Alternating Minimization for Mixed Linear Regression

TL;DR

This paper introduces a new spectral initialization for EM in mixed linear regression, proving convergence and achieving near-optimal sample complexity, significantly improving over previous methods.

Contribution

It provides the first theoretical analysis of EM's performance with a spectral initialization, reducing sample complexity for mixed linear regression.

Findings

Spectral initialization leads to provable convergence of EM.

Re-sampled EM achieves nearly optimal sample complexity.

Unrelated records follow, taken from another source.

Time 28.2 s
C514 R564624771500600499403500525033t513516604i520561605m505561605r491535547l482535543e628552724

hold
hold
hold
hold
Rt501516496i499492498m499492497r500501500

Method outperforms standard EM and other approaches in sample efficiency.

Abstract

Mixed linear regression involves the recovery of two (or more) unknown vectors from unlabeled linear measurements; that is, where each sample comes from exactly one of the vectors, but we do not know which one. It is a classic problem, and the natural and empirically most popular approach to its solution has been the EM algorithm. As in other settings, this is prone to bad local minima; however, each iteration is very fast (alternating between guessing labels, and solving with those labels). In this paper we provide a new initialization procedure for EM, based on finding the leading two eigenvectors of an appropriate matrix. We then show that with this, a re-sampled version of the EM algorithm provably converges to the correct vectors, under natural assumptions on the sampling distribution, and with nearly optimal (unimprovable) sample complexity. This provides not only the first characterization of EM's performance, but also much lower sample complexity as compared to both standard (randomly initialized) EM, and other methods for this problem.